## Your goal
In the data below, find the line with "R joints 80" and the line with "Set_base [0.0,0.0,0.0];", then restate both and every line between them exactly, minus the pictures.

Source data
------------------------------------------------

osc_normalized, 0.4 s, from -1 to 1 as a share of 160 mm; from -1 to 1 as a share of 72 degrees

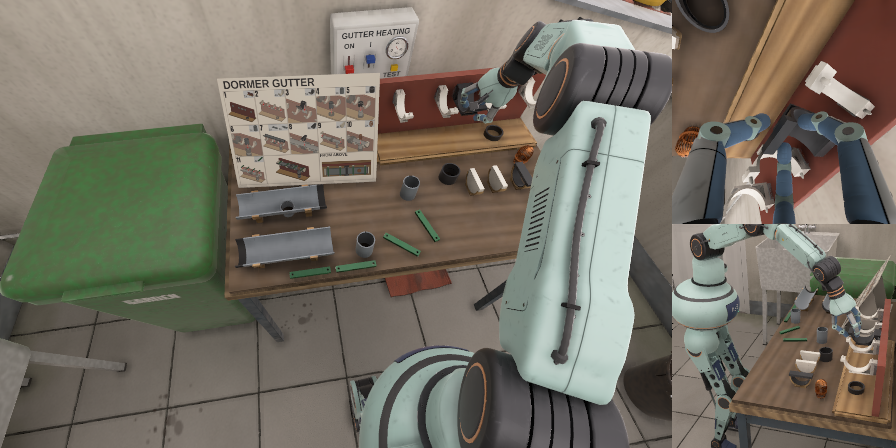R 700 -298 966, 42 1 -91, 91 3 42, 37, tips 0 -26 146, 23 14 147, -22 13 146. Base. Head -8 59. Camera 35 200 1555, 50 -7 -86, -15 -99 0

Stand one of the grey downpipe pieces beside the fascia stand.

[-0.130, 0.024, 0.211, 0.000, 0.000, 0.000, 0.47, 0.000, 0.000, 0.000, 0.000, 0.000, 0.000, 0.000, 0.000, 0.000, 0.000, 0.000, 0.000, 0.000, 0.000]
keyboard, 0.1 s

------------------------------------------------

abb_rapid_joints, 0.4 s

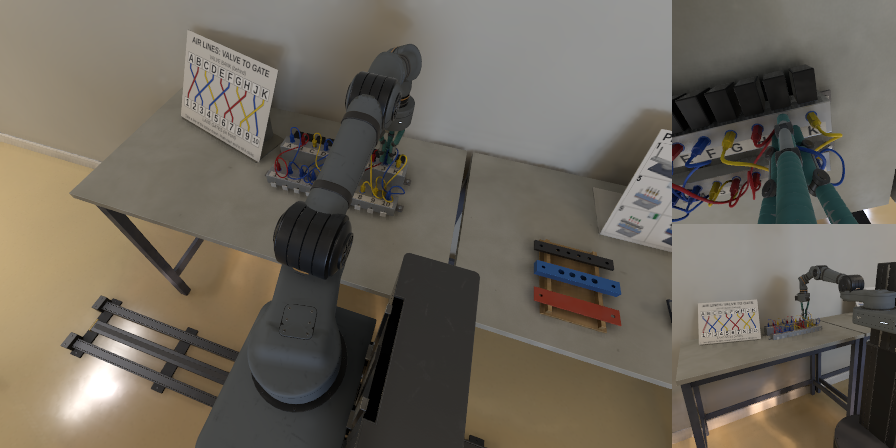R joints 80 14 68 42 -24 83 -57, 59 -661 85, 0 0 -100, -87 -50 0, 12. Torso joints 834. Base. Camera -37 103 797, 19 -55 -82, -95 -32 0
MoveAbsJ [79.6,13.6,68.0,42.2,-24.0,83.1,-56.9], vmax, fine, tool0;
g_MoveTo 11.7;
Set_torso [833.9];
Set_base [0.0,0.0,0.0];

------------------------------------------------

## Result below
R joints 80 14 68 42 -24 83 -57, 59 -661 85, 0 0 -100, -87 -50 0, 12. Torso joints 834. Base. Camera -37 103 797, 19 -55 -82, -95 -32 0
MoveAbsJ [79.6,13.6,68.0,42.2,-24.0,83.1,-56.9], vmax, fine, tool0;
g_MoveTo 11.7;
Set_torso [833.9];
Set_base [0.0,0.0,0.0];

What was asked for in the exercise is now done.